Notice that Public_Holiday_Flag attribute in the Dim_Date table can accommodate NULL values and that during the population process we insert NULLs into it. This is because this column will be populated separately due to its nature i.e. these values cannot be computed or derived and need to be inserted manually. The existence of this field is not applicable to all environments but anywhere where KPIs are calculated based on a number of days from or to an event and the exclusion of public holidays is taken into account, this flag is necessary. Unfortunately, this process requires manual updates to a separate lookup table where public holidays are stored although I have seen automated attempts to pull this information from an online feed instead.
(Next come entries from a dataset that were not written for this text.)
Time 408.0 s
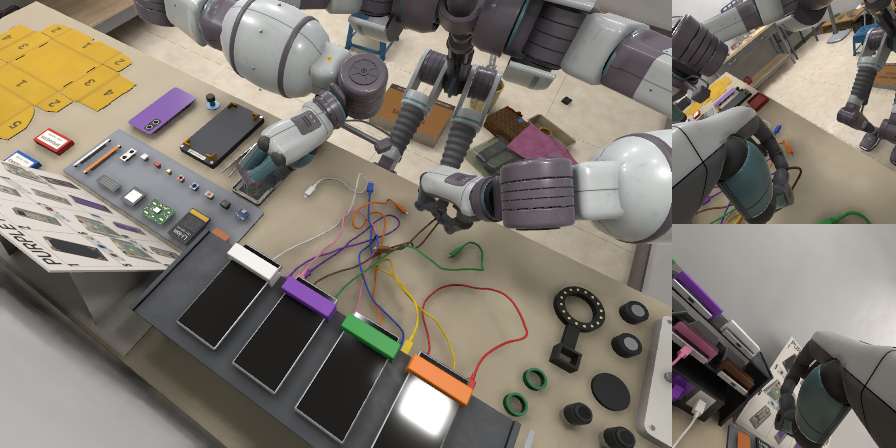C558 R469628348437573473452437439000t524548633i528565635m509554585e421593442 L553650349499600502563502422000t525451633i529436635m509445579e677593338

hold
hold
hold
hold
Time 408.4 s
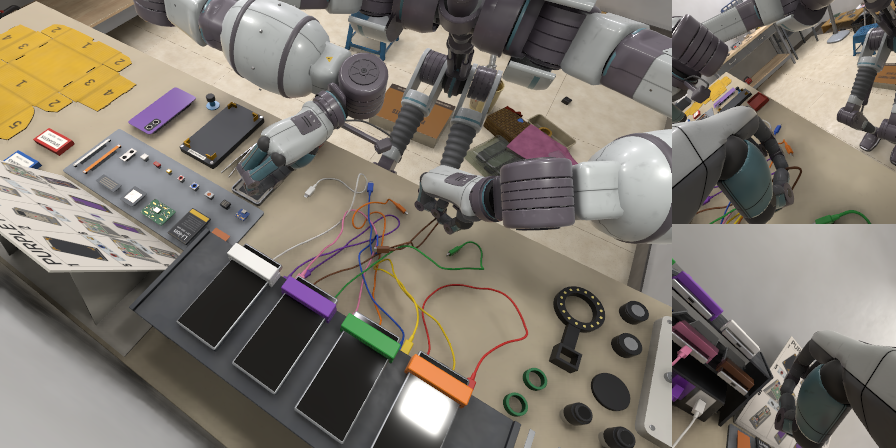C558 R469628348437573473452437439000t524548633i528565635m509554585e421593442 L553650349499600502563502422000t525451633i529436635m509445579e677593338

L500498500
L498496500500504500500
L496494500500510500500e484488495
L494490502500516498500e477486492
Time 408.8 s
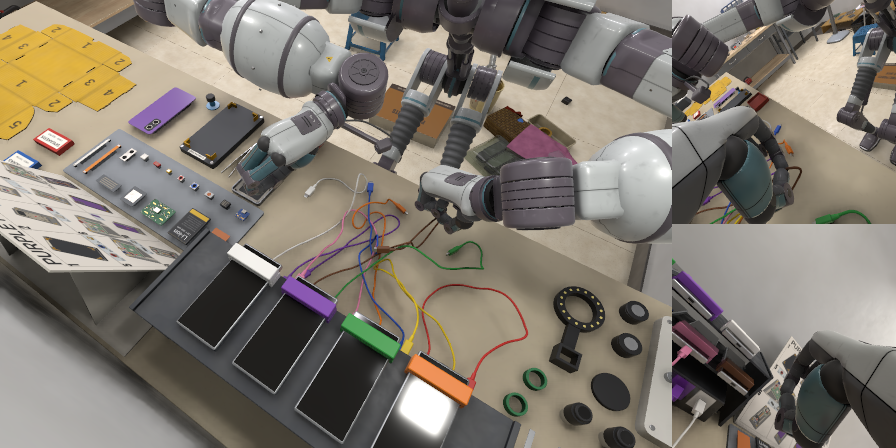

As much as I am an “automation junkie”, I tend to do it manually as it only takes 2 minutes to gather the date values for the whole year. To populate public holidays flag field I’ve created a control table which I update once a year based on the yearly public holidays calendar issued by the state government. As in Australia not all public holidays are celebrated in all states equally, this may require some modifications based on your business requirements e.g. you may have a number of dates pointing to public holidays for each state/province.
CREATE TABLE [dbo].[Public_Holidays]( [Public_Holiday_Date] [date] NOT NULL ) ON [PRIMARY] GO
All there is left to finish the Dim_Date table population is to issue an UPDATE statement to populate the column according to the Public_Holidays dates as per below:
UPDATE Dim_Date SET Public_Holiday_Flag = 'Y' FROM Dim_Date a INNER JOIN Public_Holidays b ON a.Calendar_Date = b.Public_Holiday_Date GO UPDATE Dim_Date SET Public_Holiday_Flag = 'N' WHERE Public_Holiday_Flag IS NULL GO
This is just one of the ways to create a ‘DATE’ dimention table used for a data mart dimentional model. Some of those attributes we calculated and pushed into the table may be obsolete for your project and some may not be there at all. This is why ‘DATE’ dimension table, although common to all data marts, is an enterprise-specific object and which attributes you use to populate it are driven by your business requirements and needs. If a different data derivative or date format is required, there is no reason why it should not be implemented during this process as apposed to during query structuring for a given output (this really is a separate topic for a separate post). Remember, dimension tables are supposed to be wide, as opposed to fact tables, which are typically long. Having a few extra columns will not hurt a great deal and the CPU cycles we save by ensuring all required attributes are already pre-computed can go a long way during an intensive ETL or report execution process.